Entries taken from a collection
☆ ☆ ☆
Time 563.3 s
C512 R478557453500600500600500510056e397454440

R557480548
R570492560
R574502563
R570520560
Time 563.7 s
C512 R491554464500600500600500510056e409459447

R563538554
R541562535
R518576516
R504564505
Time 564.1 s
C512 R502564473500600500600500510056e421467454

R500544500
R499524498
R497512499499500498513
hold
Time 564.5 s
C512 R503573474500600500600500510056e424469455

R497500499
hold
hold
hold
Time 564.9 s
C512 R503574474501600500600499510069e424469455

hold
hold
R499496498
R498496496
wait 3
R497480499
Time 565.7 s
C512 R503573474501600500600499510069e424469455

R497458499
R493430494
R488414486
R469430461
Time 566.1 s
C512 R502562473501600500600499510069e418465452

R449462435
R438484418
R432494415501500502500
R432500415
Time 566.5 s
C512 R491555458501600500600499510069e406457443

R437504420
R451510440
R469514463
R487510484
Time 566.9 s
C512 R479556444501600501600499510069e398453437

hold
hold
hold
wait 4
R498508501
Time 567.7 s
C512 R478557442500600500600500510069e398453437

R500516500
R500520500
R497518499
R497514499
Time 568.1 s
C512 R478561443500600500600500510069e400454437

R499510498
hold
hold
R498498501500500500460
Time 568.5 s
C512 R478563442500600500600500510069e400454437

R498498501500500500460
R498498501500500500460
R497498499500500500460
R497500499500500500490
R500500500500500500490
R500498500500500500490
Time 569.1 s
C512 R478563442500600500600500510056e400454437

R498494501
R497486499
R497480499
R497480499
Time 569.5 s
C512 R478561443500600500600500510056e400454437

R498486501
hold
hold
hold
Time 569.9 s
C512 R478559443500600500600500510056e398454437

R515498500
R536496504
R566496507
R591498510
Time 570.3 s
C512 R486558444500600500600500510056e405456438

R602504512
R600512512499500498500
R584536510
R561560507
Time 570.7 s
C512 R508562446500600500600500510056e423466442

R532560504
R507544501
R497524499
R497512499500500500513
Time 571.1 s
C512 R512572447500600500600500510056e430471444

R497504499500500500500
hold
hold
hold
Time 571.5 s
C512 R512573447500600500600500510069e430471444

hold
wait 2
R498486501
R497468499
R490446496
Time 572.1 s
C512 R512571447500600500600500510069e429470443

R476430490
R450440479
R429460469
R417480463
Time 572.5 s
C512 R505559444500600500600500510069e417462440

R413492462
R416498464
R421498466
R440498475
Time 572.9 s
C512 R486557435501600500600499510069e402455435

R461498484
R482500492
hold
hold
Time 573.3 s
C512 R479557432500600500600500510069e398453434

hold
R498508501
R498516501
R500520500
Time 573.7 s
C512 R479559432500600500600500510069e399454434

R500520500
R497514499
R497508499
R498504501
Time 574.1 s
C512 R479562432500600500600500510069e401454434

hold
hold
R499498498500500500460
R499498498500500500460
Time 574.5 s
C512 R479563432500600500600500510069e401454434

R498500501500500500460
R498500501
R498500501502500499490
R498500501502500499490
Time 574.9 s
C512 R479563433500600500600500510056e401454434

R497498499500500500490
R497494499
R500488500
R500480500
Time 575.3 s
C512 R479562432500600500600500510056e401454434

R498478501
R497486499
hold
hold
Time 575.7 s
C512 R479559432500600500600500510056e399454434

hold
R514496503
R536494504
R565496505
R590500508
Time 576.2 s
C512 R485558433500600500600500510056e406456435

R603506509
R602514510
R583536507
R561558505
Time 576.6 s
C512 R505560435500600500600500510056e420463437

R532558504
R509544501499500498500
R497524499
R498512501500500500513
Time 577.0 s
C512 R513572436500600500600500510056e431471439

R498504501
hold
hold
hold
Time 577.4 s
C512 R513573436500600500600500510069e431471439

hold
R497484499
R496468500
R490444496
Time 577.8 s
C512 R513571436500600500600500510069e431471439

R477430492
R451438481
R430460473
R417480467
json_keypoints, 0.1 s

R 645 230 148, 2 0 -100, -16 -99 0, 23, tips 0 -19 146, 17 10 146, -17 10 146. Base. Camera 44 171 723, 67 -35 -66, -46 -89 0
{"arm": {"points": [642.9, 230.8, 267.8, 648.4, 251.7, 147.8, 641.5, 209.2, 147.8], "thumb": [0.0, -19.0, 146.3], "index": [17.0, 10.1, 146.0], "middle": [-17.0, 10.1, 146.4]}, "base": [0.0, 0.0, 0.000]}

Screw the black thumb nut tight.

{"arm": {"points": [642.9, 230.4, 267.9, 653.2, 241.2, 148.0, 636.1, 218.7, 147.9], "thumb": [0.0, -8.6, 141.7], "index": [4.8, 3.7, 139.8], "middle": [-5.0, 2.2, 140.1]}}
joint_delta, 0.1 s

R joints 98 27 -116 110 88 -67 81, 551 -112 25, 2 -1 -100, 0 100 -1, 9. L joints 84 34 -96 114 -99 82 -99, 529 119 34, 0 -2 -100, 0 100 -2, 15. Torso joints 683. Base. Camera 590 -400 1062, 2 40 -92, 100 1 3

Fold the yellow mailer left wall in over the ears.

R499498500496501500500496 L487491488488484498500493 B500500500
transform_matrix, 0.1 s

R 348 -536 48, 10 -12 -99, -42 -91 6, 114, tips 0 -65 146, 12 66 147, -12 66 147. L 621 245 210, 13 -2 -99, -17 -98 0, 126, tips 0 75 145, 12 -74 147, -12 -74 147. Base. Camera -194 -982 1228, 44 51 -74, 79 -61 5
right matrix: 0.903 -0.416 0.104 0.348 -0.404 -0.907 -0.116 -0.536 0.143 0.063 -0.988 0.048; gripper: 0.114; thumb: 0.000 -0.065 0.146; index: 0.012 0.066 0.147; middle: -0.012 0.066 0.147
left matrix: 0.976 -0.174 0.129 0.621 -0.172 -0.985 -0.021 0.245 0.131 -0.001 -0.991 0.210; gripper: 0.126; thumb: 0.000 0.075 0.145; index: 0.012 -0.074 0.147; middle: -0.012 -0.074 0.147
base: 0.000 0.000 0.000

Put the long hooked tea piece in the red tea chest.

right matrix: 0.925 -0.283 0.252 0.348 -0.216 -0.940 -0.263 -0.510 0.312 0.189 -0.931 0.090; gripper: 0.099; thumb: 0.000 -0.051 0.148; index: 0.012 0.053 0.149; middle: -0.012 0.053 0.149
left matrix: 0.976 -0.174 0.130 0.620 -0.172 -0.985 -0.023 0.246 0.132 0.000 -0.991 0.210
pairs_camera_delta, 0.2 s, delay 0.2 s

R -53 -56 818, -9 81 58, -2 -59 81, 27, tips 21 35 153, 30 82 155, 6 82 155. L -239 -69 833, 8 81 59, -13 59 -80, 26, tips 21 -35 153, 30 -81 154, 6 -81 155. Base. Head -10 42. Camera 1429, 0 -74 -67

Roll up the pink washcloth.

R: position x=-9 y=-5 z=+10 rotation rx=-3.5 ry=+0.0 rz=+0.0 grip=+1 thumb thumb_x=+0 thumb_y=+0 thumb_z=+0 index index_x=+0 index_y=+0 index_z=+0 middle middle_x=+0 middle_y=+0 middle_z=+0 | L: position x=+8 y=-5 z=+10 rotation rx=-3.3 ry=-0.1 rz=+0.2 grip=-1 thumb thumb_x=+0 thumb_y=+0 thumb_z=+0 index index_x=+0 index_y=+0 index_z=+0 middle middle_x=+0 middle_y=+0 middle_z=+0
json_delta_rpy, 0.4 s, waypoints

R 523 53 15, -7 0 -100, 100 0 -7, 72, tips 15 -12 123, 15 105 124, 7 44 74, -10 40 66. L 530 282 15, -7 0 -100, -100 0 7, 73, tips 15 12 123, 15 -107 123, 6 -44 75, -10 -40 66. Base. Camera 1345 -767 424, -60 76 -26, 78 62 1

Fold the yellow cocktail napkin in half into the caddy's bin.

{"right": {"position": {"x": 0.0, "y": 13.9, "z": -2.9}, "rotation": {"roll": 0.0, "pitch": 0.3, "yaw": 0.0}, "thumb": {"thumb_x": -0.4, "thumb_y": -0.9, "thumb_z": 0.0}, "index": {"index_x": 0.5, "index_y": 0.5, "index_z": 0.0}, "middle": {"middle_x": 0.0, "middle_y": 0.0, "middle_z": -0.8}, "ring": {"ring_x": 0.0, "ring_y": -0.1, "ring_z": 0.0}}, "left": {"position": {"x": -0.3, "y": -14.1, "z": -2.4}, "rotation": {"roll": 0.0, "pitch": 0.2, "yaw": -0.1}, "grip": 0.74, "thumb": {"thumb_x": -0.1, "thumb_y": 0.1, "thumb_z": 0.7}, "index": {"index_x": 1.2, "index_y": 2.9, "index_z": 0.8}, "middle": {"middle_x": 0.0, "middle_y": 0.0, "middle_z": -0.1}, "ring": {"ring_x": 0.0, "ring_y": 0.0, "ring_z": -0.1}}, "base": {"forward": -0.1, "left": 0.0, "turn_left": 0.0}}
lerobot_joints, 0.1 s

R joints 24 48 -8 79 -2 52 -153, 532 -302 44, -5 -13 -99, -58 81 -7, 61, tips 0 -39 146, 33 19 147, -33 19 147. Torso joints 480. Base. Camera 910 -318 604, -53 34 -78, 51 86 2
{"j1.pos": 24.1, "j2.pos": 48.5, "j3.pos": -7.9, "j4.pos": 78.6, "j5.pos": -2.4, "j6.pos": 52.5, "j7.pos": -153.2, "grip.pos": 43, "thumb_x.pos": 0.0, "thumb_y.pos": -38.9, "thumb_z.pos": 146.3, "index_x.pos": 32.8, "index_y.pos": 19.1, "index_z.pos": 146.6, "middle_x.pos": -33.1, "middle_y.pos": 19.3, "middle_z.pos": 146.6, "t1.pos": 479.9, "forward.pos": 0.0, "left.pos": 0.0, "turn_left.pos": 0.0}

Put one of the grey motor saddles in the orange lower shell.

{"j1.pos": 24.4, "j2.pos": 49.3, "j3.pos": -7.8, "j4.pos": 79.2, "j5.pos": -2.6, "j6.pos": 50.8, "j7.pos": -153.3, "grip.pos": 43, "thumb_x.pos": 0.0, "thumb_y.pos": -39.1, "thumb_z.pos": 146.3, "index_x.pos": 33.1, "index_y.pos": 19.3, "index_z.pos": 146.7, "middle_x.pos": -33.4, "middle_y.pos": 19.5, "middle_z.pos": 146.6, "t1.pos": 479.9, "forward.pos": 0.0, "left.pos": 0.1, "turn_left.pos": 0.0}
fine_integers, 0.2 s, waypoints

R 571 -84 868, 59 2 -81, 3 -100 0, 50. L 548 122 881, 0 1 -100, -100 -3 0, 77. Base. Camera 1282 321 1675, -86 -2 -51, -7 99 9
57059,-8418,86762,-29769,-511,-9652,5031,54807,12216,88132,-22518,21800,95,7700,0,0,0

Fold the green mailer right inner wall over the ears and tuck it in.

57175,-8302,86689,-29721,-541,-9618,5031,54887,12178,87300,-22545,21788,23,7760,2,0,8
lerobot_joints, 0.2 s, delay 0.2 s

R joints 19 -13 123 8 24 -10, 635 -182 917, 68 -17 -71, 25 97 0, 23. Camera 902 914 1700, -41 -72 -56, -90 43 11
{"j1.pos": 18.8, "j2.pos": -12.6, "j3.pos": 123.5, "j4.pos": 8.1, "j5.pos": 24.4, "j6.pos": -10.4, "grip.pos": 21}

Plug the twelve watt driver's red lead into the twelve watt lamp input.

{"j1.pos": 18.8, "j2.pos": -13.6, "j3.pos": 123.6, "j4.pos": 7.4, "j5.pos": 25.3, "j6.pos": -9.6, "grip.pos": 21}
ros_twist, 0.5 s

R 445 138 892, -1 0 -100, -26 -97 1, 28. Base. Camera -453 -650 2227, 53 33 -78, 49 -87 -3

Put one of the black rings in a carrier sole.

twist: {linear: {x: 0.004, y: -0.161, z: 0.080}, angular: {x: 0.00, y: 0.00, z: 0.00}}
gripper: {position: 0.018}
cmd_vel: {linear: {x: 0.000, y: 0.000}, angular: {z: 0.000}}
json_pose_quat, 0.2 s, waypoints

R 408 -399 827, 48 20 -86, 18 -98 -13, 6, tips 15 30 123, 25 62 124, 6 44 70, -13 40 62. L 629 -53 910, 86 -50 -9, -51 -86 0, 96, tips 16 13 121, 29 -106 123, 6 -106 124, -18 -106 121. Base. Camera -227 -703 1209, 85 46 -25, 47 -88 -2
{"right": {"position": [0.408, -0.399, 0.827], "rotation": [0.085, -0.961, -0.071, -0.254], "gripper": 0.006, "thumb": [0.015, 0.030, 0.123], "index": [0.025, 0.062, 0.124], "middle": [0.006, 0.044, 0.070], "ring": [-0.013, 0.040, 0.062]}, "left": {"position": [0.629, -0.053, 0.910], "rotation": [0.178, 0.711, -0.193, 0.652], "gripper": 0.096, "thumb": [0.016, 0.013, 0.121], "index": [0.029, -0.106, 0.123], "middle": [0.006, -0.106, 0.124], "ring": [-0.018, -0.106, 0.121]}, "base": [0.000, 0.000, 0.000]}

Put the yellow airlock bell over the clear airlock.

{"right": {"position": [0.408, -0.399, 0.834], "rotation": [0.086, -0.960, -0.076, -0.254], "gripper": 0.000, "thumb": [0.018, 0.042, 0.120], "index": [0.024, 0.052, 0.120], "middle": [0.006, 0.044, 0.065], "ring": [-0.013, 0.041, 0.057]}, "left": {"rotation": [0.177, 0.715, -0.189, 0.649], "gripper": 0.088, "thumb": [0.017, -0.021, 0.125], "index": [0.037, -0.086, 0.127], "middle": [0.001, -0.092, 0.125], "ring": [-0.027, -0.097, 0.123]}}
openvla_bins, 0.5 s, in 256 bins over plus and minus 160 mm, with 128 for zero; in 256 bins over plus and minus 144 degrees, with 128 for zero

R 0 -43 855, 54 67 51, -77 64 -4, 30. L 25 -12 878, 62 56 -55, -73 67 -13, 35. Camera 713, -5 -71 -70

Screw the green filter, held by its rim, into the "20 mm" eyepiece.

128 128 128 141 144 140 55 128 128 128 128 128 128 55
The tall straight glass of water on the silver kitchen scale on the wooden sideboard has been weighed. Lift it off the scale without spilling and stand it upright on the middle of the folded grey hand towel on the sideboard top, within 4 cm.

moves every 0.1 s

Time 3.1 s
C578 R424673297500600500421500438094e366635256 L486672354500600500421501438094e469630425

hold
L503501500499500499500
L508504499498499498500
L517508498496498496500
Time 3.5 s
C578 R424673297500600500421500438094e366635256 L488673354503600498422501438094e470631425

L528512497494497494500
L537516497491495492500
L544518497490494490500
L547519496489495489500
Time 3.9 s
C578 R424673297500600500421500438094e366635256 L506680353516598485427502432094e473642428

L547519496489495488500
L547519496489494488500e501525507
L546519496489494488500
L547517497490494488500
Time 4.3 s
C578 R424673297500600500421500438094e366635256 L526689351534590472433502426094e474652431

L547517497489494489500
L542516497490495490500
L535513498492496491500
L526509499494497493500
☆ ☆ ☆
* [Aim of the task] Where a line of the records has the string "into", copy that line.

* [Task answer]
Fold the yellow cocktail napkin in half into the caddy's bin.
Plug the twelve watt driver's red lead into the twelve watt lamp input.
Screw the green filter, held by its rim, into the "20 mm" eyepiece.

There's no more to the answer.